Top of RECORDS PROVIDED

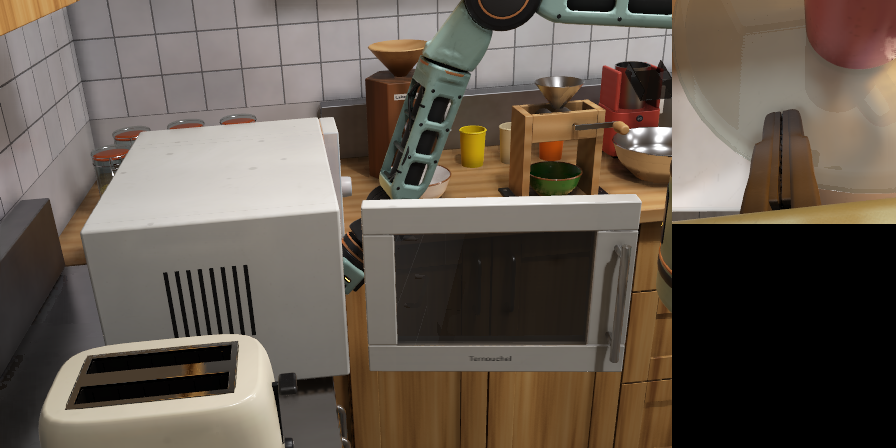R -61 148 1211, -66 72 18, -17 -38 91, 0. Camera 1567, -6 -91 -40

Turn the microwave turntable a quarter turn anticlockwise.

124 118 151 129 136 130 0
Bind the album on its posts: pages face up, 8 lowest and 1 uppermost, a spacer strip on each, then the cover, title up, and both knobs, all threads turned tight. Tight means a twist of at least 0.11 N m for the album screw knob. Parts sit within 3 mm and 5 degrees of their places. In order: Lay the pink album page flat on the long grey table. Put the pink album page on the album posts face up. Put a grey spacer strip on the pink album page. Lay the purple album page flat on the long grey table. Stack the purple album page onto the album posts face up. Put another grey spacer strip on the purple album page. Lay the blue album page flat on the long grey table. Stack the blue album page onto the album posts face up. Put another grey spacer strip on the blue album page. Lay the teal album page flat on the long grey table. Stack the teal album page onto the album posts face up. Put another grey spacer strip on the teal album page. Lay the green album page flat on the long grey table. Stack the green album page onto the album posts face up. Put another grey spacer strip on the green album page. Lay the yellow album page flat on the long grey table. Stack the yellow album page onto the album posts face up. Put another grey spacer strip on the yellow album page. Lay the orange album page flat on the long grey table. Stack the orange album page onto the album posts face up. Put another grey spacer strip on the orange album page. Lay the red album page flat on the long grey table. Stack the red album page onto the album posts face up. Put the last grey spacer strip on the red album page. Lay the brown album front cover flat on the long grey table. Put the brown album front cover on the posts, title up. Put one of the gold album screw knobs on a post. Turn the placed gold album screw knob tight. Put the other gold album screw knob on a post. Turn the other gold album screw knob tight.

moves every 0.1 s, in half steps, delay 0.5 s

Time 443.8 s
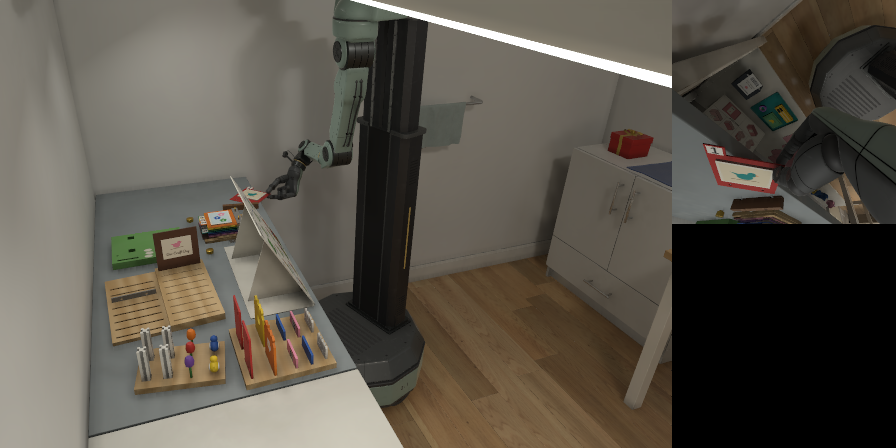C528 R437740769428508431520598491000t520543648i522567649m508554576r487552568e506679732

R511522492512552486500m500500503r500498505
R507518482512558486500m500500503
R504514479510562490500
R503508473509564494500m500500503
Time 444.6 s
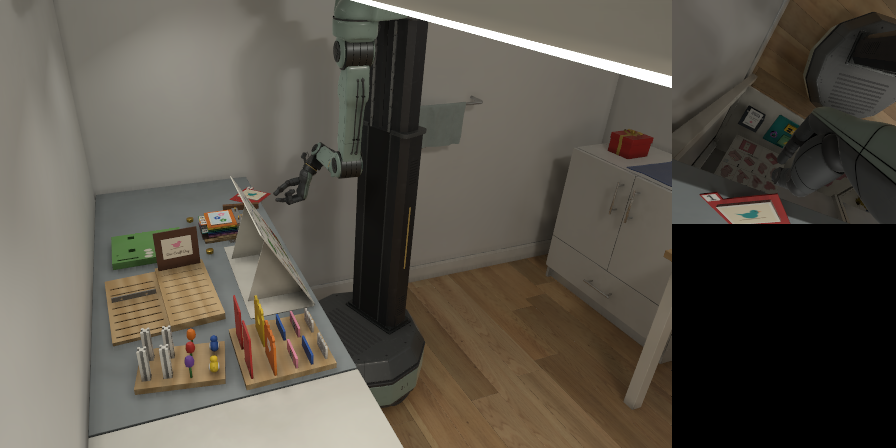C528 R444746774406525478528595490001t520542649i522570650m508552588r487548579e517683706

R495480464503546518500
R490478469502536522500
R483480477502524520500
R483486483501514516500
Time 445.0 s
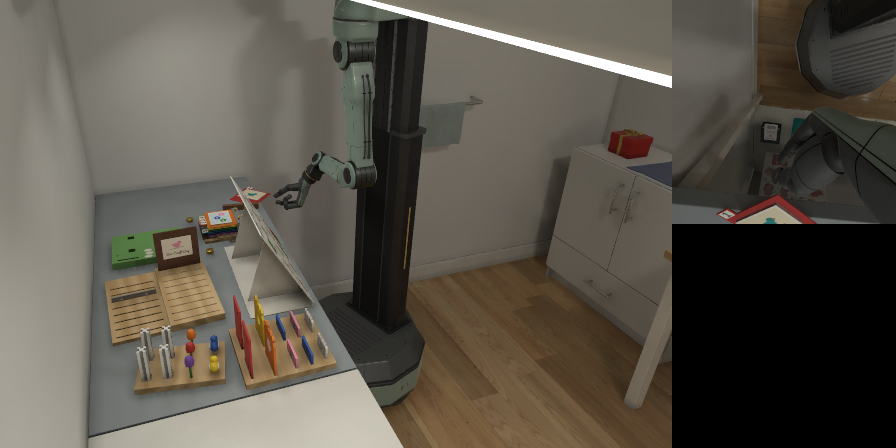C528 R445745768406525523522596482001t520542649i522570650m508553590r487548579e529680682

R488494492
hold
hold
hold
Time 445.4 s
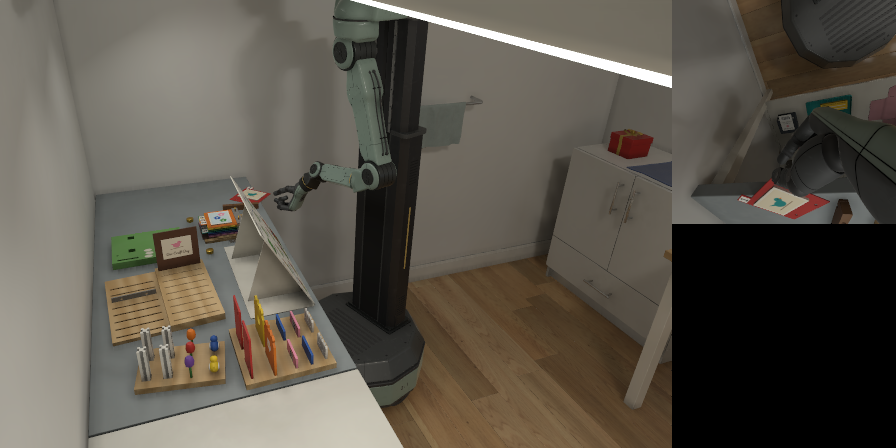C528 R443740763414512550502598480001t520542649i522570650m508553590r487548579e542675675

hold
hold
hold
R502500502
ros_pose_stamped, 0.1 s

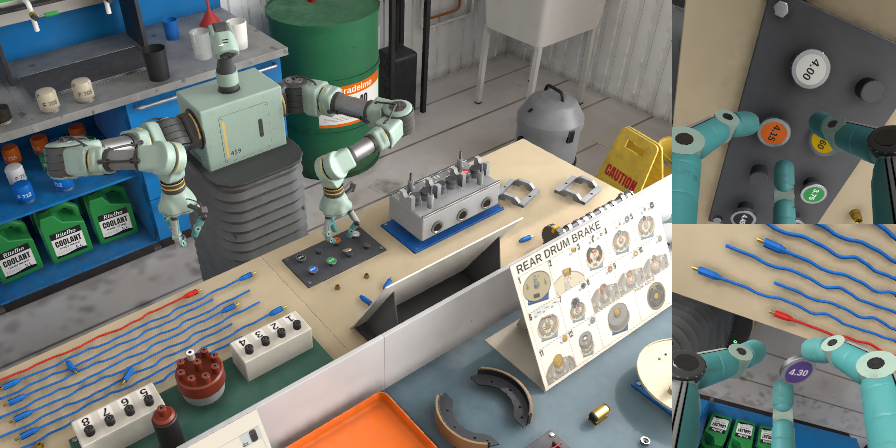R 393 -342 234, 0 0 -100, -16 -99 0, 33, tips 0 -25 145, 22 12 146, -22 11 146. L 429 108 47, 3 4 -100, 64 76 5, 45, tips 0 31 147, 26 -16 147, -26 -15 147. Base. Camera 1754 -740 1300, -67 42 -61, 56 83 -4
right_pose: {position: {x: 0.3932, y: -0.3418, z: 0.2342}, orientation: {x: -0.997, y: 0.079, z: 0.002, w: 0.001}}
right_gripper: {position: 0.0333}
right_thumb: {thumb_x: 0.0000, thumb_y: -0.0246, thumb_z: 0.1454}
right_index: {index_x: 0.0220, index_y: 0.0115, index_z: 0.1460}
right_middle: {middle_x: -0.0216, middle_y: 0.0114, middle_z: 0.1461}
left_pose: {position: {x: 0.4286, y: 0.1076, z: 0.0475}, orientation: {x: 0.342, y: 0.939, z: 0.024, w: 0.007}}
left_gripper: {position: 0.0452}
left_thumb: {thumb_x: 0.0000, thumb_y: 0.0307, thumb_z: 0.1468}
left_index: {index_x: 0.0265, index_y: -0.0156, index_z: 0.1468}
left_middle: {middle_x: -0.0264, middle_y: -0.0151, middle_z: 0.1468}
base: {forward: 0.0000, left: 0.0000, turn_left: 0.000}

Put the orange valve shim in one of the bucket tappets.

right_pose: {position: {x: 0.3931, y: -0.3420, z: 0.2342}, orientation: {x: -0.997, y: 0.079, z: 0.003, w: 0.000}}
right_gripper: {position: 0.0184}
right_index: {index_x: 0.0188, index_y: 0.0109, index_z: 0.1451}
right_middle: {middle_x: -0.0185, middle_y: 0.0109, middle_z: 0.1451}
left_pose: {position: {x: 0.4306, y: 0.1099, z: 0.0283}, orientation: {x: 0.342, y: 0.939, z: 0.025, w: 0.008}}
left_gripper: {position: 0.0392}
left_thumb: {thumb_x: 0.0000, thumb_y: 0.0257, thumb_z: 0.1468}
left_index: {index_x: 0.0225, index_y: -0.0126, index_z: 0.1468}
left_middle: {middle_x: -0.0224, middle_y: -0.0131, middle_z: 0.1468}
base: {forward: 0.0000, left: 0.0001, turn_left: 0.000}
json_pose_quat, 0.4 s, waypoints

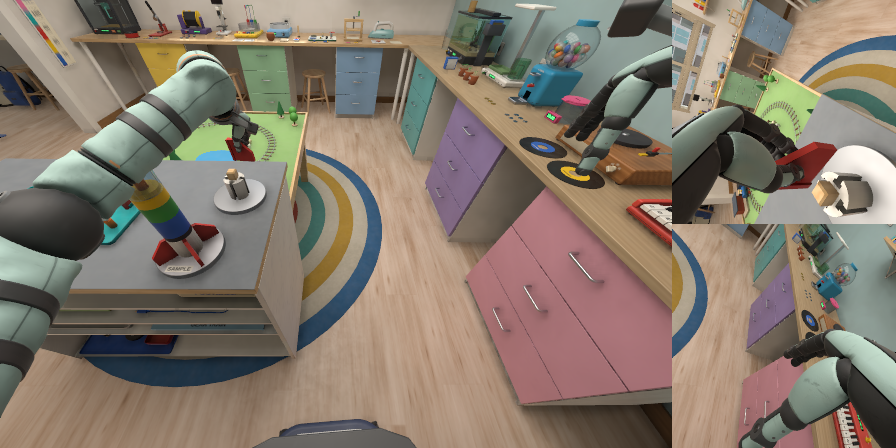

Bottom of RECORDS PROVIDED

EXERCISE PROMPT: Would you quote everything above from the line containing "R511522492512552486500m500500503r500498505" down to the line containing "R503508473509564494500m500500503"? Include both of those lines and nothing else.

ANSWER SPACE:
R511522492512552486500m500500503r500498505
R507518482512558486500m500500503
R504514479510562490500
R503508473509564494500m500500503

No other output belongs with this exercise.